Kepala kelompok paramiliter menyebut penarikan mundur dari ibu kota sebagai langkah taktis, sambil berjanji untuk kembali ‘lebih kuat’.
Kepala Pasukan Mendukung Cepat Sudan (RSF) mengakui paramiliter itu telah mundur dari ibu kota Khartoum saat dia memperingatkan pertempuran melawan tentara Sudan belum berakhir.
Mohamed Hamdan Dagalo, juga dikenal sebagai Hemedti, pada hari Minggu mengakui dalam pesan audio di aplikasi Telegram bahwa pasukannya telah meninggalkan ibu kota minggu lalu saat tentara mengonsolidasikan keuntungannya.
“Itu benar bahwa dalam beberapa hari terakhir ada penarikan pasukan [dari Khartoum] untuk memposisikan kembali di Omdurman. Ini adalah keputusan taktis yang diambil oleh kepemimpinan. Itu adalah keputusan kolektif,” kata Dagalo.
Namun, dia berjanji akan kembali ke Khartoum “lebih kuat, lebih perkasa, dan lebih berjaya”.

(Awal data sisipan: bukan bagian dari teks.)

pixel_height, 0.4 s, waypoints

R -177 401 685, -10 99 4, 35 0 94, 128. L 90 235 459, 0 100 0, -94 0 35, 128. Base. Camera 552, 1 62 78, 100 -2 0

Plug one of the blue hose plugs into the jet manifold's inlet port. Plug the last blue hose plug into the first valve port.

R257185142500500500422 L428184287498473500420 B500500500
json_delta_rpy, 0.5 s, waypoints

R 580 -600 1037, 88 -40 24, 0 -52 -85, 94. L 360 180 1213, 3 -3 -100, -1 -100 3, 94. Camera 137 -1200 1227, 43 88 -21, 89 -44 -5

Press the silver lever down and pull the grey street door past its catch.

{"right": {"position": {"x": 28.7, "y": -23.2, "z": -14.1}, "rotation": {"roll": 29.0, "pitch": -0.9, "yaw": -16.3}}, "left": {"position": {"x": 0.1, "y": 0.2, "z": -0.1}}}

“Semua orang yang berpikir bahwa ada negosiasi atau kesepakatan dalam proses dengan gerakan iblis ini keliru,” lanjutnya, merujuk kepada tentara. “Kami tidak memiliki kesepakatan atau pembicaraan dengan mereka – hanya bahasa senjata.”
Komentar Hemedti datang ketika tentara Sudan terus mengonsolidasikan keuntungannya, mengendalikan pasar besar di Omdurman, kota kembar Khartoum, yang sebelumnya digunakan oleh RSF untuk melancarkan serangan.

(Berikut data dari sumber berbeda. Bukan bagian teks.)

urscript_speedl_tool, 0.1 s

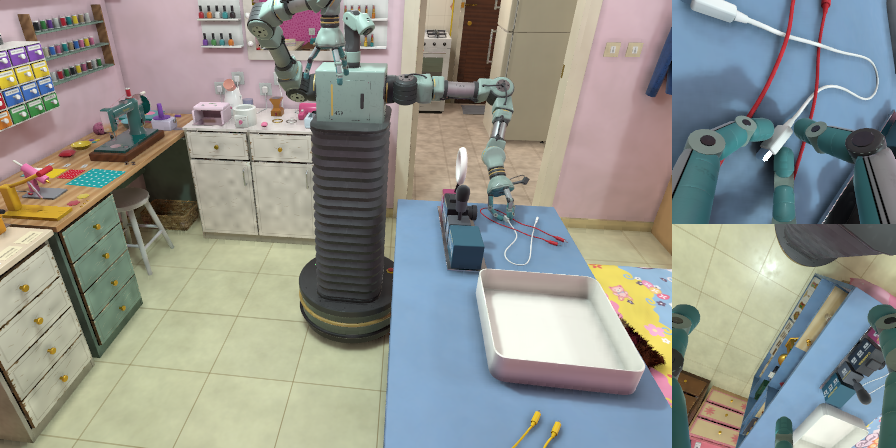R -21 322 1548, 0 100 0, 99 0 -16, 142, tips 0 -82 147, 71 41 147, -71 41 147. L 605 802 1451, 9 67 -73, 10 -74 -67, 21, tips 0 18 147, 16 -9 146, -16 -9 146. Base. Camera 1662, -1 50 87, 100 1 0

Tentara sudah mengendalikan sebagian besar Omdurman, rumah bagi dua pangkalan militer besar. Mereka nampaknya bertekad untuk mengamankan seluruh wilayah ibu kota, yang terdiri dari tiga kota Khartoum, Omdurman, dan Khartoum Utara, yang terbagi oleh cabang-cabang Sungai Nil.

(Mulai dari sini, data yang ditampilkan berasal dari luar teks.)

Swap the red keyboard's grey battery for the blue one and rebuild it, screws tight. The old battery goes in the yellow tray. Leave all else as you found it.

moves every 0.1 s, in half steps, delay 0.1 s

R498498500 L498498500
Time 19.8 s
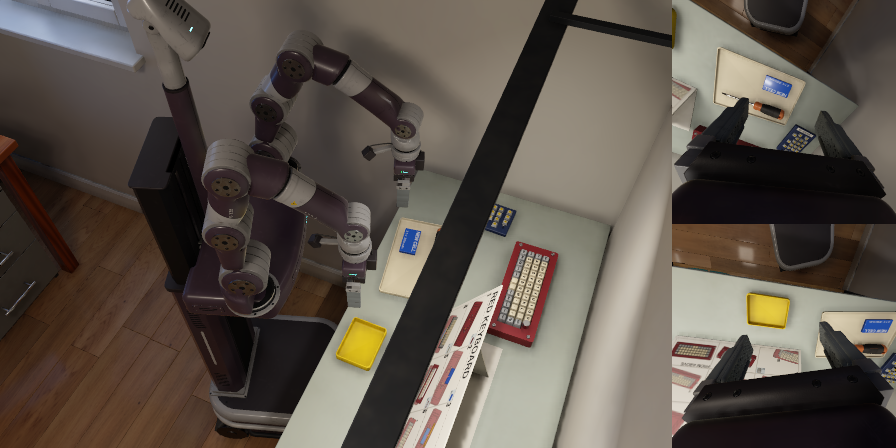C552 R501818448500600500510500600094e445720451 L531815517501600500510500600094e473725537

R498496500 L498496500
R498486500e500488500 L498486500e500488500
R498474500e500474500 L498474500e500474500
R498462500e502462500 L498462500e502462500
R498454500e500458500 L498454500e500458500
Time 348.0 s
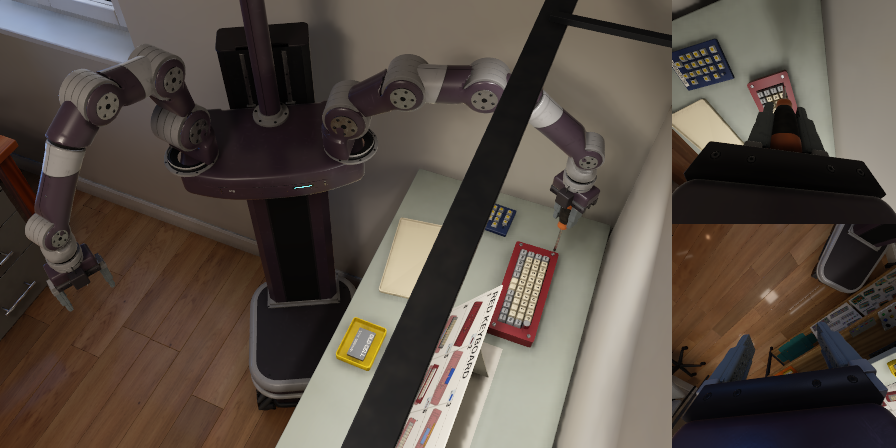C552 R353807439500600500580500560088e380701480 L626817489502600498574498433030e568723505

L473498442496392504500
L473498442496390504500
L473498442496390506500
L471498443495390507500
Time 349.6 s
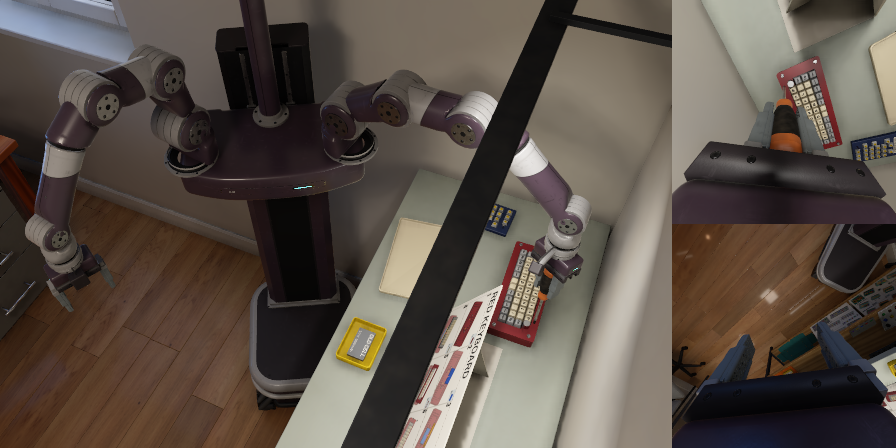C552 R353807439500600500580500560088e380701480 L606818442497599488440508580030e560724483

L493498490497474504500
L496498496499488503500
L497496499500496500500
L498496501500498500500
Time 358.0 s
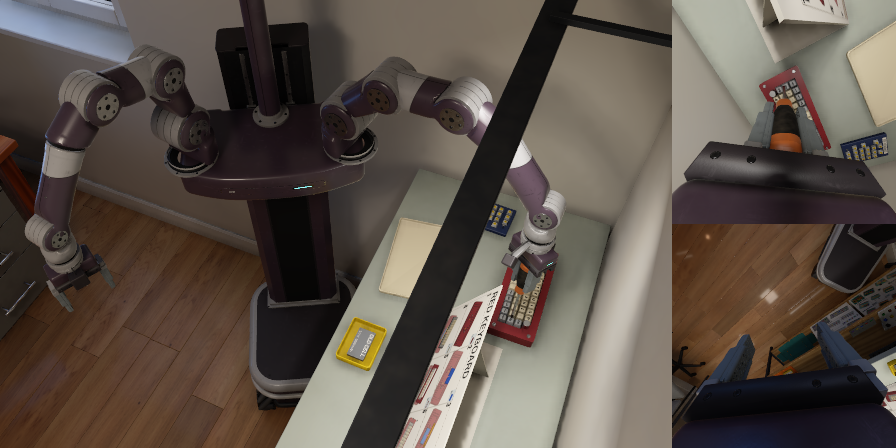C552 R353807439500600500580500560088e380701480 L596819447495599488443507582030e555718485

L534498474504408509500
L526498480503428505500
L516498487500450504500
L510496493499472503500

RSF masih memiliki beberapa wilayah di Omdurman.
Sementara itu, kepala tentara Sudan Abdel Fattah al-Burhan pada hari Sabtu juga berjanji untuk tidak mundur, setelah serangan cepat yang menentukan selama beberapa minggu terakhir di mana tentara merebut kembali istana presiden, bandara yang rusak oleh perang, dan situs kunci lainnya di pusat kota.
“Kami tidak akan memaafkan, tidak akan berkompromi, tidak akan bernegosiasi,” kata al-Burhan, menambahkan bahwa kemenangan akan lengkap hanya ketika “pemberontak terakhir telah dihapus dari sudut terakhir Sudan”.
Perang saudara dua tahun ini merupakan hasil dari perjuangan kekuasaan antara tentara dan RSF sebelum transisi yang direncanakan ke pemerintahan sipil.
Perang telah menciptakan apa yang Perserikatan Bangsa-Bangsa deskripsikan sebagai krisis kelaparan dan pengusiran terburuk di dunia. Lebih dari 12 juta orang telah terusir, puluhan ribu tewas, dan penilaian yang didukung PBB menyatakan kelaparan di bagian-bagian negara itu.
Jumlah kematian secara keseluruhan sulit diestimasi, tetapi sebuah studi yang diterbitkan tahun lalu mengatakan jumlah korban mungkin telah mencapai 61.000 di negara bagian Khartoum saja dalam 14 bulan pertama konflik tersebut.